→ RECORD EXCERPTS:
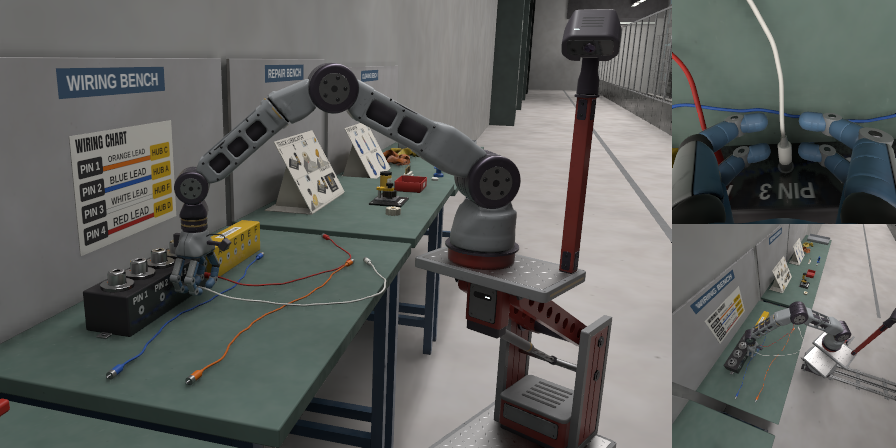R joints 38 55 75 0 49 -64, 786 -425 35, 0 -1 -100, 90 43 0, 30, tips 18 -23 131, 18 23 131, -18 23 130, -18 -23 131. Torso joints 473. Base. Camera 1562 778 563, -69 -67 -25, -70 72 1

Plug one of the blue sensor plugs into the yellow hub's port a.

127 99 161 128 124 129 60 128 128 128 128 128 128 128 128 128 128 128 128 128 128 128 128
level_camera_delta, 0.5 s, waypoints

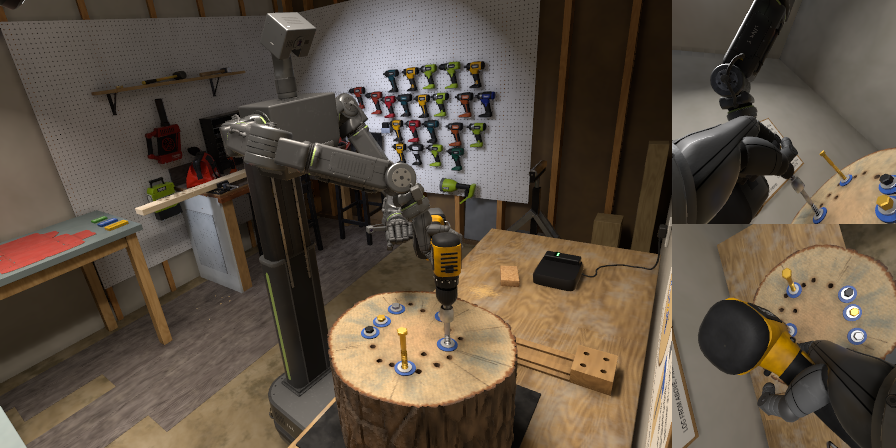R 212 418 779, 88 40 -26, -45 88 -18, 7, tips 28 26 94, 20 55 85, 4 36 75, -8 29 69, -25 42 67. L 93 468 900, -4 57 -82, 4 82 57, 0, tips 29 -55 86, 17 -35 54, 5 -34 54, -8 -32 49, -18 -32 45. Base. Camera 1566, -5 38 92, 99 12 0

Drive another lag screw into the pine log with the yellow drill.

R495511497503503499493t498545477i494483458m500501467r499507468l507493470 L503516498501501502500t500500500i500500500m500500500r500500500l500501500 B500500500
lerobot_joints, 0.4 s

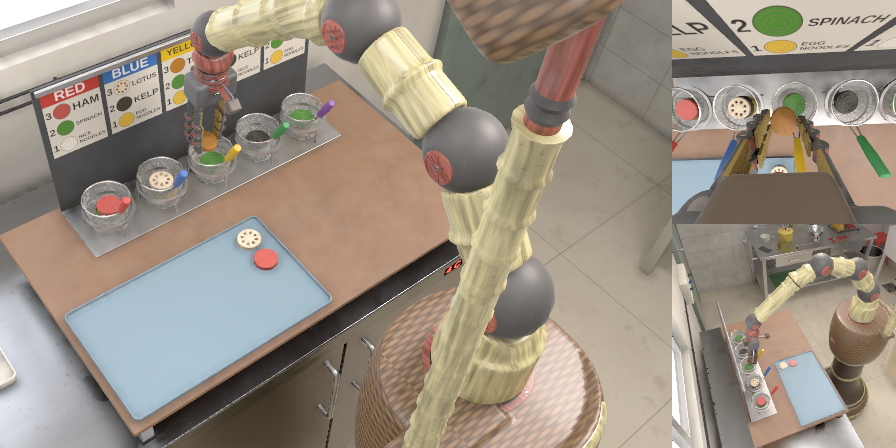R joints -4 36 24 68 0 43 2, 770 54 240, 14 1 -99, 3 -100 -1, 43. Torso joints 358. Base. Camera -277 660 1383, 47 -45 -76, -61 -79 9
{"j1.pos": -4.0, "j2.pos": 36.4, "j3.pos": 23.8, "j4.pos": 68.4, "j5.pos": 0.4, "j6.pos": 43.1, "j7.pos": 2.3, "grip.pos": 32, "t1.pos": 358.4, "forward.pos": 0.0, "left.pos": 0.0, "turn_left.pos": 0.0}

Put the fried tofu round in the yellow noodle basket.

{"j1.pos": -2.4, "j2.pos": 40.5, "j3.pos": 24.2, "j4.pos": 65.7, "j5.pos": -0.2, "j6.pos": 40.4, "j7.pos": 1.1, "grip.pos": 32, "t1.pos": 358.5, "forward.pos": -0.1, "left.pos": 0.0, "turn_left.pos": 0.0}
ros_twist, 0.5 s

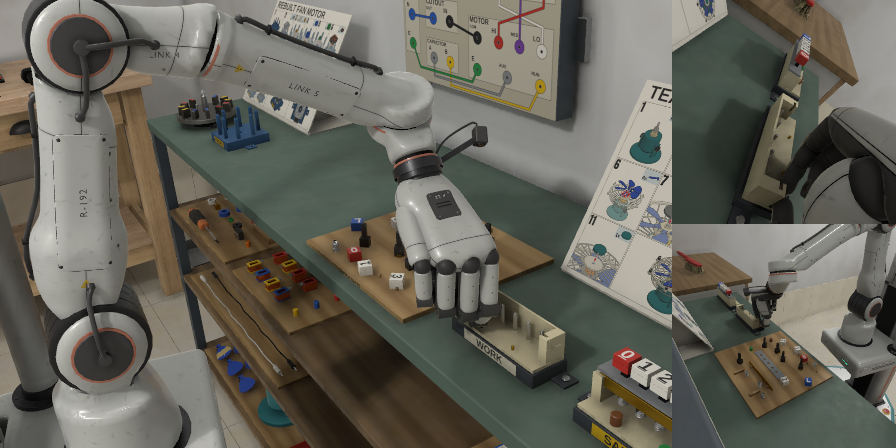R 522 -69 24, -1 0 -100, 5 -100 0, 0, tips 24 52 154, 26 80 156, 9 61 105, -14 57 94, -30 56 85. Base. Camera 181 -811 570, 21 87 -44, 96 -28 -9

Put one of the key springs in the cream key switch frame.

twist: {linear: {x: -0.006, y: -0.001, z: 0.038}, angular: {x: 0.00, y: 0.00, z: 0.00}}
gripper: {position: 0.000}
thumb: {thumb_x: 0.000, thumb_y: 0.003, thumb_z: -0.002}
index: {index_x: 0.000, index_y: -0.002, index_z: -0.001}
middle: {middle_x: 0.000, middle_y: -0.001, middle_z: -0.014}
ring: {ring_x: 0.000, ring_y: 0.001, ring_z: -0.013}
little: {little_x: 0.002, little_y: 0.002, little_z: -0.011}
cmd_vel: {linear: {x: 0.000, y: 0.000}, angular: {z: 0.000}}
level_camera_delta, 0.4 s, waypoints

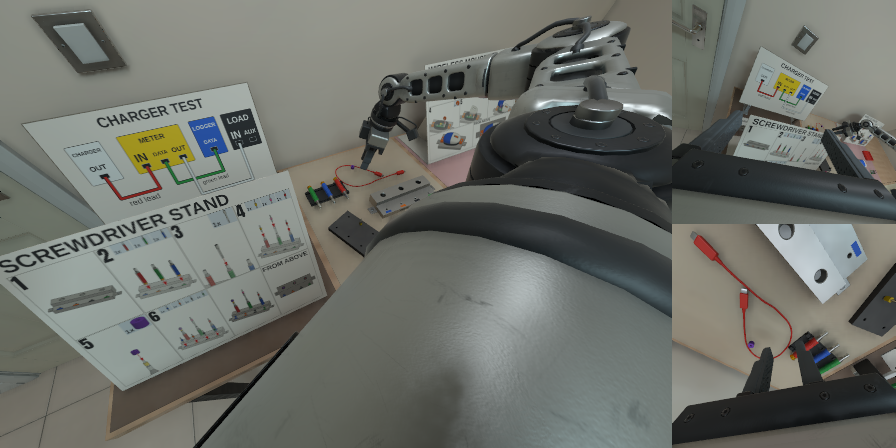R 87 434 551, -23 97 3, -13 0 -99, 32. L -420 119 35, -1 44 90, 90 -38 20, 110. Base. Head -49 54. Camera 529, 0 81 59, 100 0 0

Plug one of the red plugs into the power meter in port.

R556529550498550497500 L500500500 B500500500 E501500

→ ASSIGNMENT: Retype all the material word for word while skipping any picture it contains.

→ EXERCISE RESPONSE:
R joints 38 55 75 0 49 -64, 786 -425 35, 0 -1 -100, 90 43 0, 30, tips 18 -23 131, 18 23 131, -18 23 130, -18 -23 131. Torso joints 473. Base. Camera 1562 778 563, -69 -67 -25, -70 72 1

Plug one of the blue sensor plugs into the yellow hub's port a.

127 99 161 128 124 129 60 128 128 128 128 128 128 128 128 128 128 128 128 128 128 128 128
level_camera_delta, 0.5 s, waypoints

R 212 418 779, 88 40 -26, -45 88 -18, 7, tips 28 26 94, 20 55 85, 4 36 75, -8 29 69, -25 42 67. L 93 468 900, -4 57 -82, 4 82 57, 0, tips 29 -55 86, 17 -35 54, 5 -34 54, -8 -32 49, -18 -32 45. Base. Camera 1566, -5 38 92, 99 12 0

Drive another lag screw into the pine log with the yellow drill.

R495511497503503499493t498545477i494483458m500501467r499507468l507493470 L503516498501501502500t500500500i500500500m500500500r500500500l500501500 B500500500
lerobot_joints, 0.4 s

R joints -4 36 24 68 0 43 2, 770 54 240, 14 1 -99, 3 -100 -1, 43. Torso joints 358. Base. Camera -277 660 1383, 47 -45 -76, -61 -79 9
{"j1.pos": -4.0, "j2.pos": 36.4, "j3.pos": 23.8, "j4.pos": 68.4, "j5.pos": 0.4, "j6.pos": 43.1, "j7.pos": 2.3, "grip.pos": 32, "t1.pos": 358.4, "forward.pos": 0.0, "left.pos": 0.0, "turn_left.pos": 0.0}

Put the fried tofu round in the yellow noodle basket.

{"j1.pos": -2.4, "j2.pos": 40.5, "j3.pos": 24.2, "j4.pos": 65.7, "j5.pos": -0.2, "j6.pos": 40.4, "j7.pos": 1.1, "grip.pos": 32, "t1.pos": 358.5, "forward.pos": -0.1, "left.pos": 0.0, "turn_left.pos": 0.0}
ros_twist, 0.5 s

R 522 -69 24, -1 0 -100, 5 -100 0, 0, tips 24 52 154, 26 80 156, 9 61 105, -14 57 94, -30 56 85. Base. Camera 181 -811 570, 21 87 -44, 96 -28 -9

Put one of the key springs in the cream key switch frame.

twist: {linear: {x: -0.006, y: -0.001, z: 0.038}, angular: {x: 0.00, y: 0.00, z: 0.00}}
gripper: {position: 0.000}
thumb: {thumb_x: 0.000, thumb_y: 0.003, thumb_z: -0.002}
index: {index_x: 0.000, index_y: -0.002, index_z: -0.001}
middle: {middle_x: 0.000, middle_y: -0.001, middle_z: -0.014}
ring: {ring_x: 0.000, ring_y: 0.001, ring_z: -0.013}
little: {little_x: 0.002, little_y: 0.002, little_z: -0.011}
cmd_vel: {linear: {x: 0.000, y: 0.000}, angular: {z: 0.000}}
level_camera_delta, 0.4 s, waypoints

R 87 434 551, -23 97 3, -13 0 -99, 32. L -420 119 35, -1 44 90, 90 -38 20, 110. Base. Head -49 54. Camera 529, 0 81 59, 100 0 0

Plug one of the red plugs into the power meter in port.

R556529550498550497500 L500500500 B500500500 E501500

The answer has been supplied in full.